- Born: May 3, 1929 Philadelphia, Pennsylvania, U.S.
- Died: December 25, 2017 (aged 88) Philadelphia, Pennsylvania, U.S.
- Resting place: West Laurel Hill Cemetery, Bala Cynwyd, Pennsylvania, U.S.
- Education: Lafayette College (BA)
- Occupations: Publisher Magazine owner

= D. Herbert Lipson =

American magazine publisher (1929-2017)

David Herbert Lipson (May 3, 1929 – December 25, 2017) was an American magazine publisher. He was the executive chairman of Metrocorp Publishing and owner of Boston, Manhattan, inc., and Philadelphia magazines.

==Early life and education==
Lipson was born May 3, 1929, in Philadelphia and raised in Easton, Pennsylvania. He graduated from Lafayette College in 1952. His father, Arthur Lipson, was a co-owner of a former Chamber of commerce publication named Greater Philadelphia.

==Career==
He joined his father's publication Greater Philadelphia in 1952 as an advertisement salesman. He became publisher in 1963, the owner in 1968, and changed the publication's name to Philadelphia. In 1967, the magazine developed a reputation for investigative journalism with an expose written by Gaeton Fonzi on The Philadelphia Inquirer journalist Harry Karafin for accepting bribes from subjects to not publish negative articles about them. By the end of the 1960s, the magazine had a circulation of 70,000.

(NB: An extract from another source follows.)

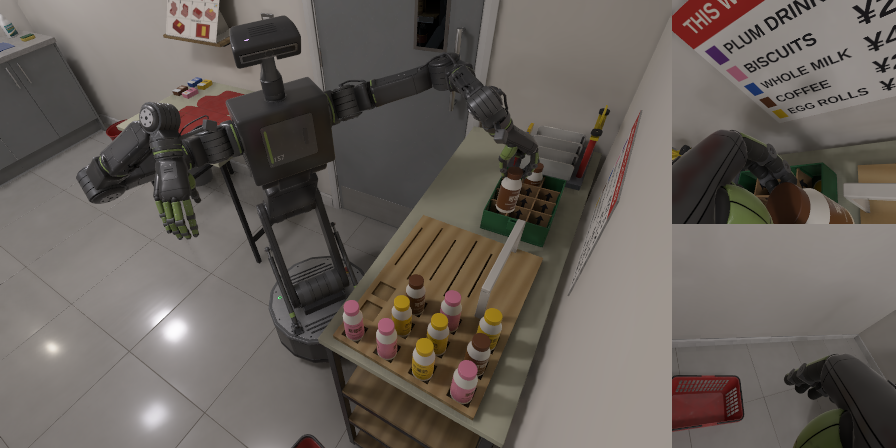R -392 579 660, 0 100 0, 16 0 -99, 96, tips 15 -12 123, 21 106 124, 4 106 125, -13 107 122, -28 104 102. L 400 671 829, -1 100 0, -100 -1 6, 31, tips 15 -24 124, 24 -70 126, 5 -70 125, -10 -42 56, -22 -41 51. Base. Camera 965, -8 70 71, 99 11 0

He repeated the formula in Boston with the purchase of another Chamber of commerce publication in 1971 which he named Boston. He launched Manhattan, inc. in 1984. It had a male, high-income clientele. In 1985 it had a circulation of 55,000 and won a National Magazine Award for general excellence. He briefly owned the Atlanta magazine. He served as the executive chairman of Metrocorp Publishing.

He died December 25, 2017, in Philadelphia and was interred at West Laurel Hill Cemetery in Bala Cynwyd, Pennsylvania.

==Personal life==
He was married three times and had a son and two daughters. He had homes in Margate, New Jersey, and Naples, Florida. His son David was CEO of Metrocorp Publishing.

In 2019, his wife Carol Lipson sued Metrocorp for $1.6 million for failure to make payment under the terms of a prenuptial agreement between her and D. Herbert Lipson.